Your pretty much fucked eating a hotdog in NYC and they have a health department (a dwindling one, but at least they have one).

I wouldn't eat anything not canned/bottled in Asia

its about as "safe" as picking up a turd and gently rubbing it all over your food before eating it.

gutter oil tho

insider info: you can have an active rat infestation in your kitchen in NYC and it only drops you one letter grade to a B

Always ate at streets stalls in Laos, Vietnam and Thailand and have never been sick from it. The meats they sell, like satays, get grilled in the morning and reheated when you order them, so they don't lay uncooked in the sun all day.

Normally I'd say avoid ice, but personally I never had any problems with the fruit smoothies.

And most important of all: go to places that have a lot of diners, preferably locals. I'd much prefer a stall that looks shabby at first look but is buzzing with locals, over a more posh looking restaurant with menus in English but with not customers.

Im indian and I dont generally eat street food when I visit india. Especially the stuff in that picture, pani puri is a 100% way to get sick unless youre a local in that specific area and have built up an immunity.

Ive lived in america nearly 2 decades now, so when I go back and I have to eat something from a street vendor(mostly its one of my cousins who says I should try this). I try to go for something that is deep fried & I ask the people to make it right in front of me so I can see it.

A good indicator of safety imo anywhere is are people buying from that vendor. On my last trip to india last year I ate from some dodgy places but I didnt get sick but one day while out I decided to get this egg puff pastry & its just basically a boiled egg cut in half baked in filo dough. I was constantly using the bathroom the next day but upside is that my uncle is a doctor and he had some medicine and I was fine by the evening. I decided to just buy a supply of the medicines he gave and they were super cheap. You could literally buy enough to take that stuff daily and the cost would be like eating out for a week but you have a supply to last you for months or even the entire year.

1. what is that meal ? Soup in a shell ?
2. Why does he wear this orange shirt, wtf

a dented can is 10 pts.

I'm actually wondering the same thing. My girlfriend is Vietnamese and we plan on going to Vietnam this summer, but I'm a bit worried about the food safety.
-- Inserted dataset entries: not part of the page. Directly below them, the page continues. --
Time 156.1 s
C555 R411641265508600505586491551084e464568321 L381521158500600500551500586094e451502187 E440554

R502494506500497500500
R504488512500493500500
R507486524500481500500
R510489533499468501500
I've read to buy charcoal pills and that getting sick is to be expected until your body gets used to it. Is this true?

You can get everything on the street in restaurants with AC and marginally better chance of not getting delhi belly.

>Cambodia
Simple, decent stuff. Don't eat local beef and you are likely to be fine. Lots of soups, they were nice. Snake on a stick is pretty crunchy/dry, not too much flavor. Fresh fruit was good.

>Thailand
This one street vendor had pad thai for about 30 baht (about 1 aussie dollar back then) that was better than a lot I've had here. Food was nice overall

>Singapore
The night market was obviously more expensive than Cambodia/Thailand, but top quality. Good rice dishes

Someone said earlier in the thread to go places that have a lot of people eating there, and that's a good rule to follow.
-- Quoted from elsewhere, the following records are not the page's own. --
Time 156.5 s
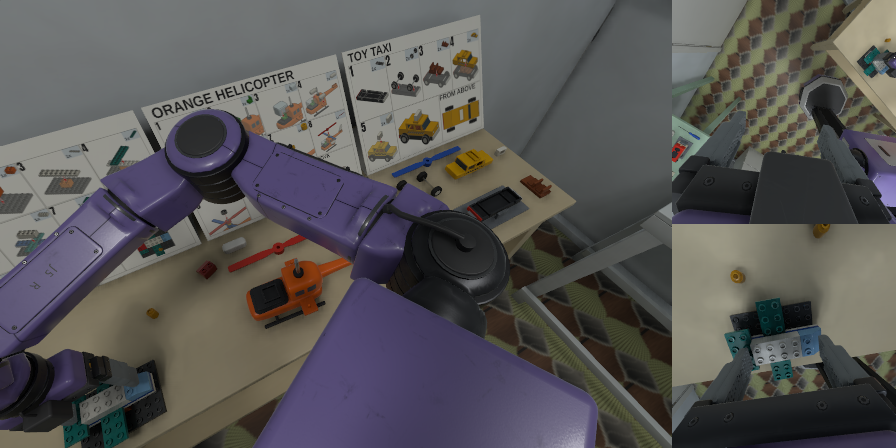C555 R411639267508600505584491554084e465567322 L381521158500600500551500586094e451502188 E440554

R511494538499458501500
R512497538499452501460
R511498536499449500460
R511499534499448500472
I saw that on Andrew Zimmern

Cold watery broth in a thin dough shell

He noped the fuck out because he didn't want Pajeet's Vengeance

india:

try and hit up stalls that already have people eating at them.

stick to steamy hot foods and fried stuff

avoid meat unless you are in a really fancy hotel or restaurant

if the stall has multiple people working at it then its probably a good thing since business is doing well if they can afford non relative workers, the places that have like one person cooking and the other taking orders and handling cash are usually pretty safe.

try and eat at actual brick and mortar places since you can usually find reviews for them on google and tripadvisor or zomato.

In Thailand they're fine, avoid India at all cost.

Probably depends on what you eat specifically and how it is prepared.

rule of thumb: you will get sick in shitskin countries and might even die. asian countries are usually safe because they are not surrounded by, bathe in and eat shit particles like shitskin nations do.